High dosage tablets and capsules are not prescribed for young children. It is difficult to correctly calculate the active substance and divide the tablet in accordance with the age and weight of the child. Capsules are not recommended to break - the shell is needed to protect the contents from destruction in the stomach.

An antipyretic, anti-inflammatory drug from the category of non-steroidal (NSAIDs) is given to a temperature-sensitive child at T ° C above 38.1. If earlier the baby had cramps, then the drugs of this group should be taken already at 37.5 ° C.

For sore throat in infants older than 3-6 months, you can use dental products (Kalgel, Kamistad Baby, Holisal). The analgesic effect is manifested a few minutes after treatment of the oral cavity.

Rules for taking antibiotics

According to the doctor of the Children's Hospital. Filatova N. Beloborodova (Moscow), an antibacterial agent is most effective at the onset of the disease. Therefore, pediatricians are most often prescribed an antibiotic after an initial examination of a child without data from a microbiological analysis. The "starting" drug may not affect the infection. Then the inflammatory process does not stop, but intensifies, complications develop, hospitalization is required.

Amoxicillin with clavulanic acid is taken 2 times a day. The duration of antibiotic therapy is 5-10 days, in severe cases - 2 weeks.

The antibiotic inhibits the growth of pathogenic microflora, so the child feels better after 2 days.

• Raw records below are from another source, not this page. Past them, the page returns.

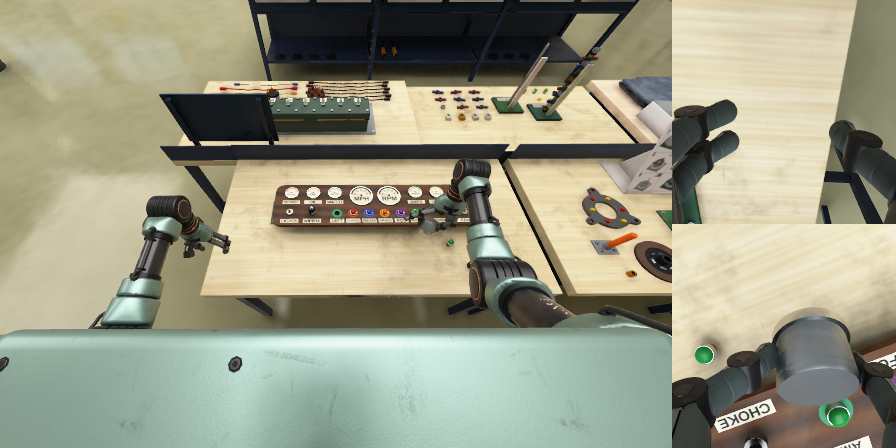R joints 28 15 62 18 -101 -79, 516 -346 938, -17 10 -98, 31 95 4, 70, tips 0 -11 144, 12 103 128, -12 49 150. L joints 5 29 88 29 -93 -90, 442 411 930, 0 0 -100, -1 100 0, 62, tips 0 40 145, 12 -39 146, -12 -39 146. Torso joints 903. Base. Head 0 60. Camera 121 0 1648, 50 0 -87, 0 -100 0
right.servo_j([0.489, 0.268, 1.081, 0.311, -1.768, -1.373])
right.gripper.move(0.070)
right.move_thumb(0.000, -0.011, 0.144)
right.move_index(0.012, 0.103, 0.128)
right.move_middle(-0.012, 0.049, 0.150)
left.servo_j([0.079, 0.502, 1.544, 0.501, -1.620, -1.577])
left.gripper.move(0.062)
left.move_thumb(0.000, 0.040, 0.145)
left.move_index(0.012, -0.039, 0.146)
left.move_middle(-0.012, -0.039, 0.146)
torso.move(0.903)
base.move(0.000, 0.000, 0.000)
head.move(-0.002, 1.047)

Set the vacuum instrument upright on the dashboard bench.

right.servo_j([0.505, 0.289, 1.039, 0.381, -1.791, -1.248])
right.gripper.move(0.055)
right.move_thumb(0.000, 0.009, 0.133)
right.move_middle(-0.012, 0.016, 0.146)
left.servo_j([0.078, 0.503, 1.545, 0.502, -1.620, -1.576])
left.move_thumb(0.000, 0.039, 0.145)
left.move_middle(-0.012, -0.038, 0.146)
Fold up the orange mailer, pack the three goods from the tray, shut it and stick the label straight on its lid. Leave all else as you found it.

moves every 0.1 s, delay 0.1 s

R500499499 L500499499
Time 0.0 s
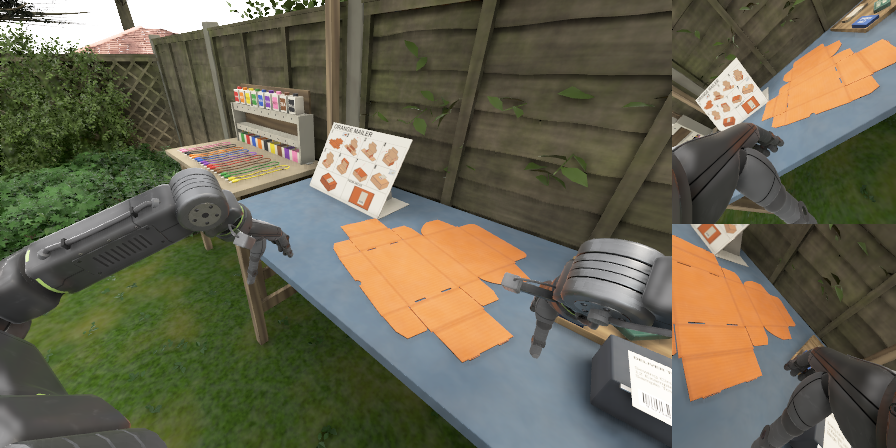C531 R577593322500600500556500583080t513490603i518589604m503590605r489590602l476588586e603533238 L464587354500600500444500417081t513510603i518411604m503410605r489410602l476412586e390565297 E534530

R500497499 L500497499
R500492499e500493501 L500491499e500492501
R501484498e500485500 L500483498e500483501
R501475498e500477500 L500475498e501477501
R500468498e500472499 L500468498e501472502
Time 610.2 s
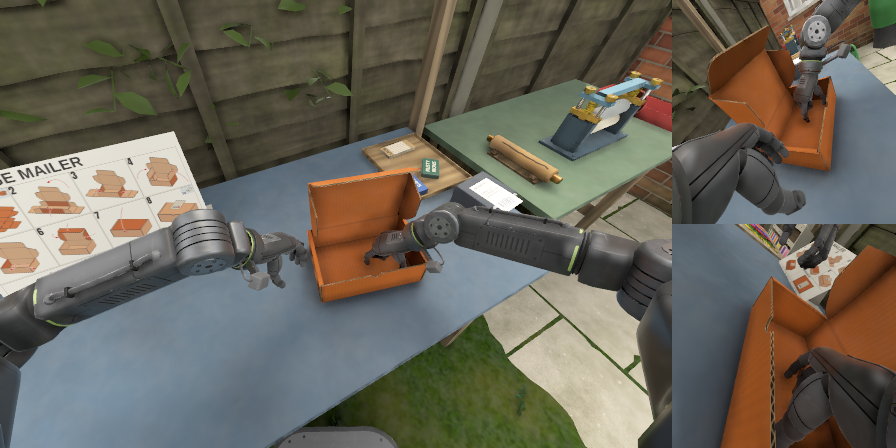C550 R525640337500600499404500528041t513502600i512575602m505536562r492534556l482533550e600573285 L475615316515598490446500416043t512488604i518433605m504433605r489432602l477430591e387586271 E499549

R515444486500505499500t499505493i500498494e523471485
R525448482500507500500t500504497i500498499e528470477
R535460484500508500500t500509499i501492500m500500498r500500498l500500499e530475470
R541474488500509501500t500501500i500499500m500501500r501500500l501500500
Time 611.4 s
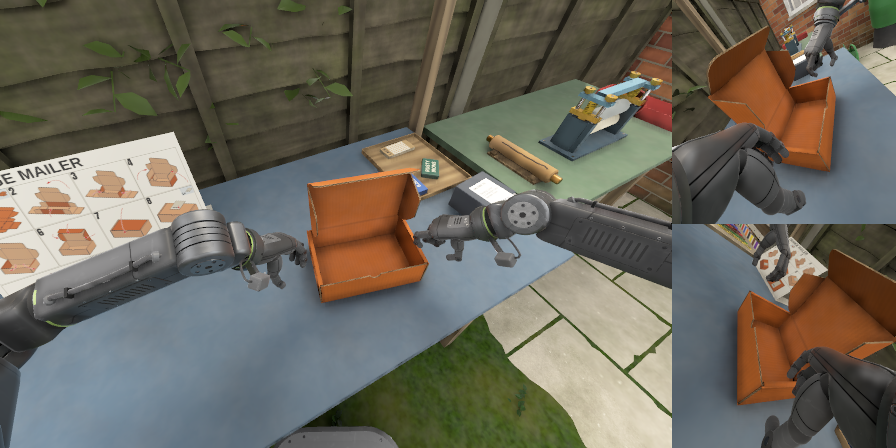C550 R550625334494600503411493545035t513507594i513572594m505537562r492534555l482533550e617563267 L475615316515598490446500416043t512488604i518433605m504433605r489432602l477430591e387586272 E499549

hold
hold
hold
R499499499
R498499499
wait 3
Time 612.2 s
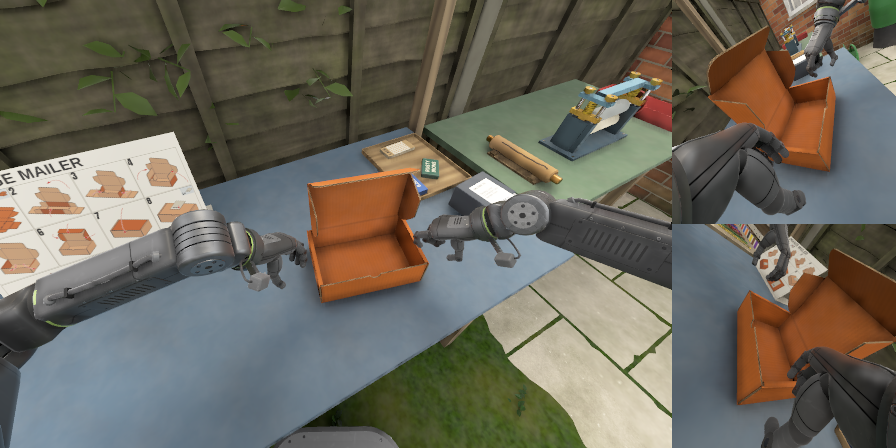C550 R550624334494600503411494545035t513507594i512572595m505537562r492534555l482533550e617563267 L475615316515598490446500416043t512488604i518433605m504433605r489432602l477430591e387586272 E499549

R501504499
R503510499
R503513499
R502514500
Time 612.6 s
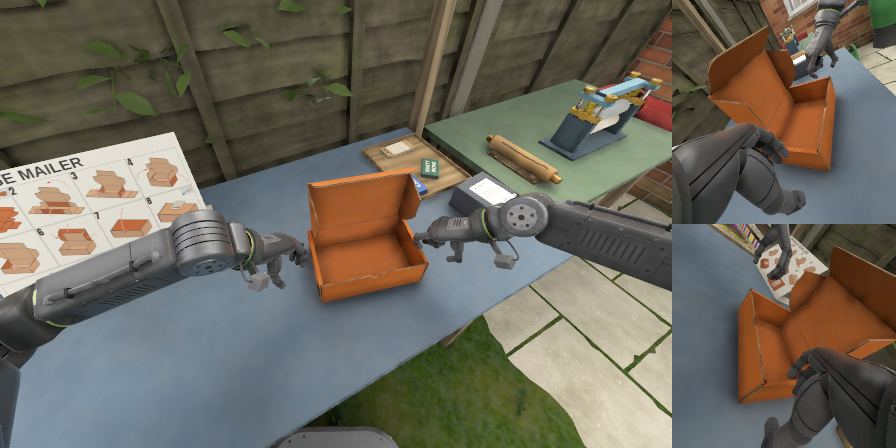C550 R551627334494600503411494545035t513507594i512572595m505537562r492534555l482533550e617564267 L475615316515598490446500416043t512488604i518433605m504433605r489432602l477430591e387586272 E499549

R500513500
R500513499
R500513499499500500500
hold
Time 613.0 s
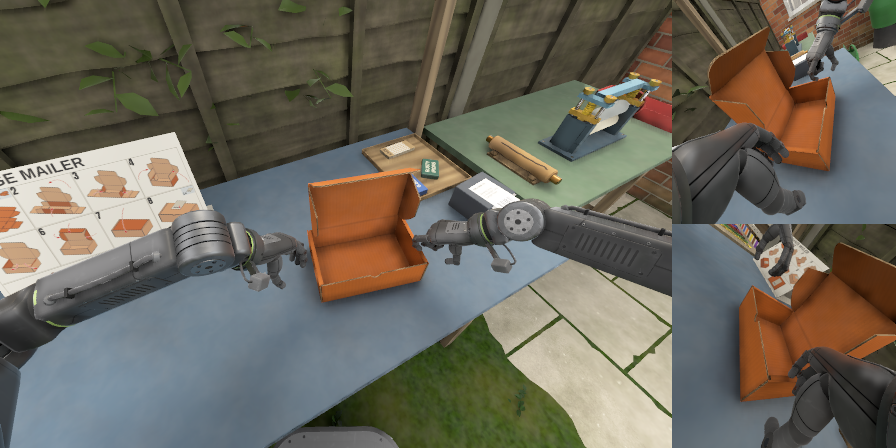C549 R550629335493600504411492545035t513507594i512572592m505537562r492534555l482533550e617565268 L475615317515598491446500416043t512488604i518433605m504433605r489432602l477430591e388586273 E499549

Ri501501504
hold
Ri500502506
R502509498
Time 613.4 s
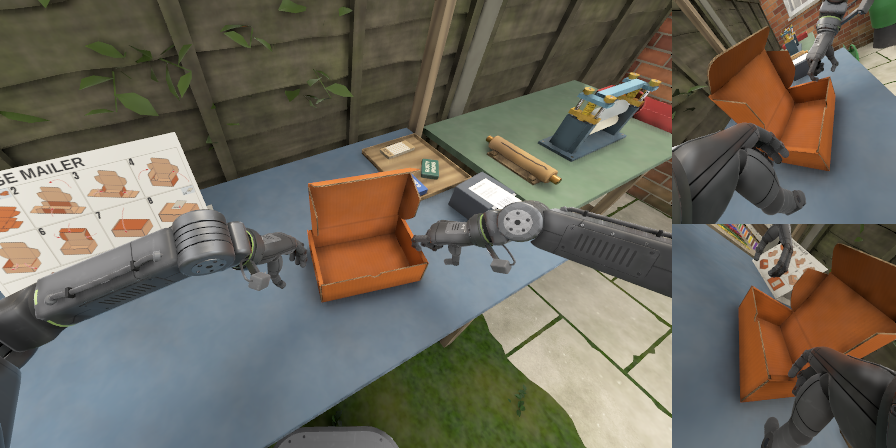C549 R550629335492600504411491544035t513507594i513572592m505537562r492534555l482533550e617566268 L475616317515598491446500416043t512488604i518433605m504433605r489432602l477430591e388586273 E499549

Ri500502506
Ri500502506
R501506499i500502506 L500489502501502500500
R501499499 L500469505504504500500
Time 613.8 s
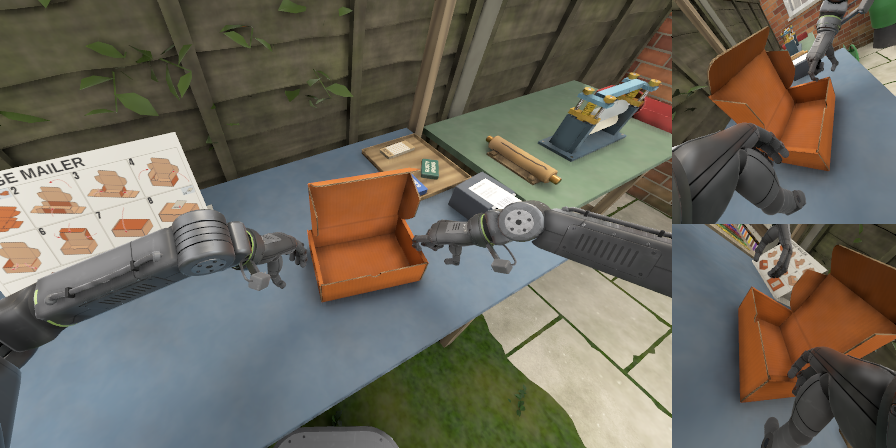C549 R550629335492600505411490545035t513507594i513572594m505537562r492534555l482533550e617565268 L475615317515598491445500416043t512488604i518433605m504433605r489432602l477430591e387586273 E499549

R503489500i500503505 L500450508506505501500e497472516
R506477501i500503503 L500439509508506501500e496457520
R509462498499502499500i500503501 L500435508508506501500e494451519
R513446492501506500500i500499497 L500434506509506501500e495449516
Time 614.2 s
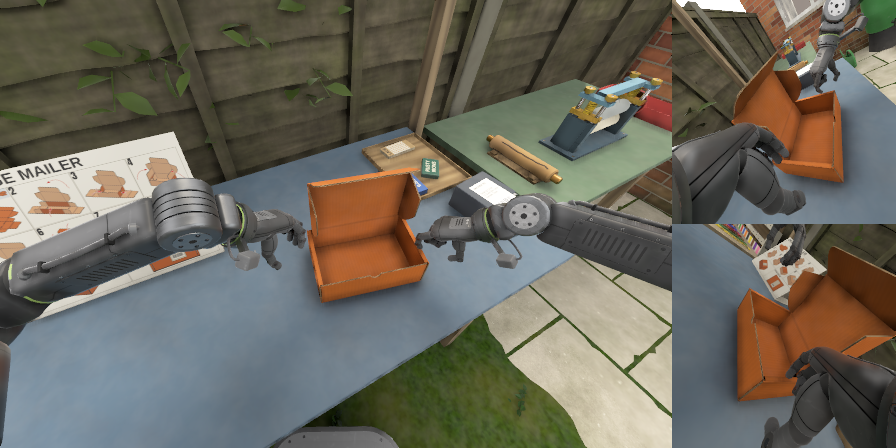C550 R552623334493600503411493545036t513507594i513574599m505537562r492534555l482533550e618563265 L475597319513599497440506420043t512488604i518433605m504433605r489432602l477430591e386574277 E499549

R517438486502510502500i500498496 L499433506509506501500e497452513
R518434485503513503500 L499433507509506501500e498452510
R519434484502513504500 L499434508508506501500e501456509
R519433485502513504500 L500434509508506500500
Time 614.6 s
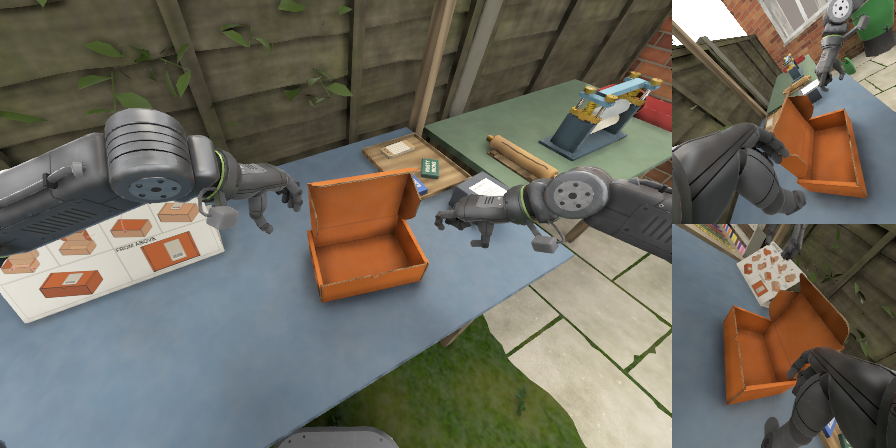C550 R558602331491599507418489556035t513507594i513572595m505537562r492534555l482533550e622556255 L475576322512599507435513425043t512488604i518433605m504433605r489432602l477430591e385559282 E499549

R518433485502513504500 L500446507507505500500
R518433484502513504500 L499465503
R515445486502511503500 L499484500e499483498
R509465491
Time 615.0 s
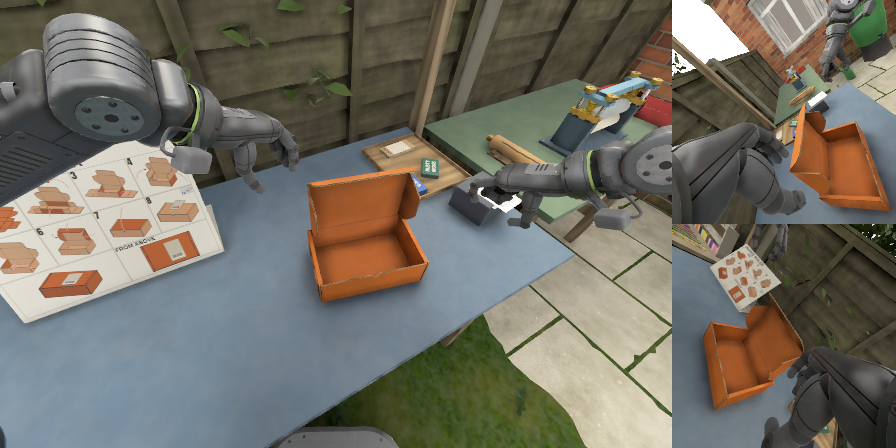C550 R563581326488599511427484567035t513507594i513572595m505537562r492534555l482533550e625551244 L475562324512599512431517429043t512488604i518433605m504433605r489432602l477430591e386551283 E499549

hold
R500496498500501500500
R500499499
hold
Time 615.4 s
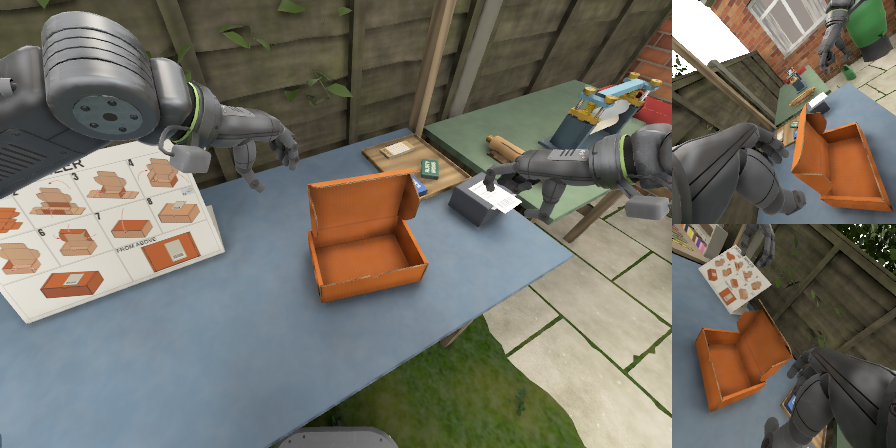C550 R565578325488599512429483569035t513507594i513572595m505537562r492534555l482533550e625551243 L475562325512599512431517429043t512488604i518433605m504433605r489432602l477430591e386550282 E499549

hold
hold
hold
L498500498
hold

Suprax is given for at least 7 to 10 days. Multiplicity of admission - 1 or 2 times a day. “Sumamed” or “Hemomycin” is prescribed for infants. Apply 1 time per day for 3 days.

Preventive actions

  • During seasonal epidemics, it is not recommended to visit crowded places with a child where there is a chance of infection.
  • You should regularly clean the house, apartment, ventilate the premises in the absence of children.
  • The child's nutrition should be rational, and drinking should be plentiful, fortified.
  • Herbal teas with chamomile, sage, lemon, rosehip, honey, carrot juice, blackcurrant have a preventive and therapeutic effect on the mucous membrane of the throat, tonsils.
  • A child with a high temperature is shown bed rest. Compliance with this and other rules will help to avoid complications of tonsillitis.

After improvement, the patient can adhere to the usual daily routine with the exception of visits to child care facilities and outdoor games. If the body temperature returned to normal, swimming and walking in the fresh air are allowed.

Young children are more susceptible to infection of the ENT organs, more often receive antibiotics.

The immune system weakens, the risk of repeated infections increases. Antibacterial therapy in the first 5 years of life is dangerous for the development of allergic reactions, intestinal dysbiosis.

For the prevention of microbiome disorders, children of different ages are assigned probiotics from the following list: Acipol, Bactistatin, Bactisubtil, Bifidum-Multi, Bifiform Baby, Yogurt, Lactobacterin Linex, Maxilak Baby, Symbiolact. Thanks to the drugs of this group, the restoration of intestinal microflora after antibiotic therapy takes place within 4-6 weeks (instead of six months).

In addition, the normalization of the composition of the microbiome helps to strengthen immunity. The child is less likely to have ARVI, tonsillitis, and if infection cannot be avoided, then recovery comes faster.